暫く止まってましたが、総優になります。
つかつく以外、アウトな方は閉じてくださいね。


私と三奈先輩に更先輩は、都心では見られなくなった甘味処『源絹之屋庵』に来ている。
此処は本店が『京都』にあって、茶道の流派からの贔屓も多い有名なお店。
が、サラ先輩は此処でも顔馴染みとあって。
三奈先輩と私は、驚くばかりである。
季節の和菓子が、一つで500円以上はザラなのに。
店主が『サラちゃんには、御世話になってるからさ』の一言。
色とりどりな和菓子を、重箱に詰めて風呂敷包みしてくれてる。
「凄いわよねえ。此処って、千家筋や歌舞伎関係でも御贔屓って聞いてるわ」
三奈先輩は、店内のディスプレイに釘付けとなっている。
「だって、店主を紹介してくれたのはジローなのよ」
「でもなければ、此処は敷居が高過ぎるわよ」
私ですら気後れしてしまう。
「いらっしゃいまし、お待ちしておりました」
私達の後ろにやって来たのは、西陣織を普段着に着こなす貴婦人の様な女性だった。
「明日使いはるお菓子を、取りに来たんですの」
風呂敷包みを持参し、後ろに付き添って居るのは使用人なのかしら。
私達の住む街の奥は、『高級住宅街』で知られる『松涛』との境に近い。
「凄いよねえ。
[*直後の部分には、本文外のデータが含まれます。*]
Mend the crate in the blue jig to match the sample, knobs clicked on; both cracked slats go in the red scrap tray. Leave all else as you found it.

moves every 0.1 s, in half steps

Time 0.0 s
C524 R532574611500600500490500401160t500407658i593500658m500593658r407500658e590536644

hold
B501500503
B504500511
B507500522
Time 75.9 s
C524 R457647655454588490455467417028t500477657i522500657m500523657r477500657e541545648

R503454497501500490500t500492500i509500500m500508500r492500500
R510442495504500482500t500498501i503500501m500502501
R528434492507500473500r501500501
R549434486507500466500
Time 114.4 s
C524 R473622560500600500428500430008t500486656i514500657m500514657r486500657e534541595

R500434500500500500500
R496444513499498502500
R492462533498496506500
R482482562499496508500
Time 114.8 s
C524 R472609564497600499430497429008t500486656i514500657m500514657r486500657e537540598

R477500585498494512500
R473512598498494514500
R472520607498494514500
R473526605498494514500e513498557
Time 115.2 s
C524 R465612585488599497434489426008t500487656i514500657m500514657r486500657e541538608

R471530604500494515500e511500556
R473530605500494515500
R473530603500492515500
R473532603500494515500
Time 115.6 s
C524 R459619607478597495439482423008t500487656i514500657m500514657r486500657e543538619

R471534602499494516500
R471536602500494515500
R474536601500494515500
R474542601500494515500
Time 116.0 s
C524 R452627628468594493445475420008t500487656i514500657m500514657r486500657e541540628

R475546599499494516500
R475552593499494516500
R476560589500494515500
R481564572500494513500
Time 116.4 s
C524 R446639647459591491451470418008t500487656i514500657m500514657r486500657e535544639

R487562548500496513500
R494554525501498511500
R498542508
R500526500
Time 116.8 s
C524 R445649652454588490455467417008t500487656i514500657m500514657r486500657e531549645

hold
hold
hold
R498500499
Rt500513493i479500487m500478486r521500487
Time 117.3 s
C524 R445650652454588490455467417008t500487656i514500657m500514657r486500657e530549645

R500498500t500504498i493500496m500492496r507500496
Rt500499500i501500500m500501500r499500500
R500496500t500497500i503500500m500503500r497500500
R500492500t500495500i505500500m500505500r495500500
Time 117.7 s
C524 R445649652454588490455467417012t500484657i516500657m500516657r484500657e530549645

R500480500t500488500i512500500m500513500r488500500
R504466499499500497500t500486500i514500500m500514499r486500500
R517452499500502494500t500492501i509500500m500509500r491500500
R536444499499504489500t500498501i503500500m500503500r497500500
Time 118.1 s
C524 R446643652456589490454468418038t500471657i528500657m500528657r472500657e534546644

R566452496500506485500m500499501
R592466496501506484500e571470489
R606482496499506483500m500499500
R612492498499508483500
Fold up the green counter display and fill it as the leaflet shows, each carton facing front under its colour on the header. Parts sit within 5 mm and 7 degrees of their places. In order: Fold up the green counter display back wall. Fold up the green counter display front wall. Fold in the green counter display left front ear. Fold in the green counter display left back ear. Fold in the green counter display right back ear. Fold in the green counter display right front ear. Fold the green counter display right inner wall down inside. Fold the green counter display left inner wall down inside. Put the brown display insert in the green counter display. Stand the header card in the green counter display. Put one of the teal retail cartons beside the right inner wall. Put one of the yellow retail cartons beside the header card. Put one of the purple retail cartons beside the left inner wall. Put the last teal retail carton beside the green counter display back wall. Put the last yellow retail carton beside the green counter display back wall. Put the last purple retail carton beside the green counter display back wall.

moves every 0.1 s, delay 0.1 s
あれって、セレブ夫人でしょ?」
三奈先輩は珍しいのか、口元を抑えながら小声で話し掛けて来る。
「伯母様。お久しぶりです、サラです」
チラと見た貴婦人らしき女性が振り返ると、キツい目線を少し緩めていた。
「サラさん、ごきげんよう。こないな場所で、道草であらしゃりますか?」
「いえ、利休忌の打ち合わせで・・・」
「あら、そうですねえ。早いわねえ、もうそんな時期になりまして?」
「はい。ジロー・・じゃなかった、総二郎さんがお稽古頂くんです」
「あの子は昨日も、朝帰りでしたのよ」
「お付き合いも有るんですよね」
「どうだか。いい加減自覚をお持ちに・・・」
と、貴婦人が更に良い掛けた時。
『家元夫人・・お時間が』
と、初老の男性が声を掛けて来た。
「そうね。では、此方へ届けてくれるかしら」
「かしこまりました」
店主は恭しく、最敬礼に頭を下げている。
貴婦人は男性と共に、店内を後にした。


その貴婦人は、何故か私の方を一瞬チラリと見ていたのだけど。
私は先輩の後ろで重箱の和菓子に見とれて、全く気付かなかった。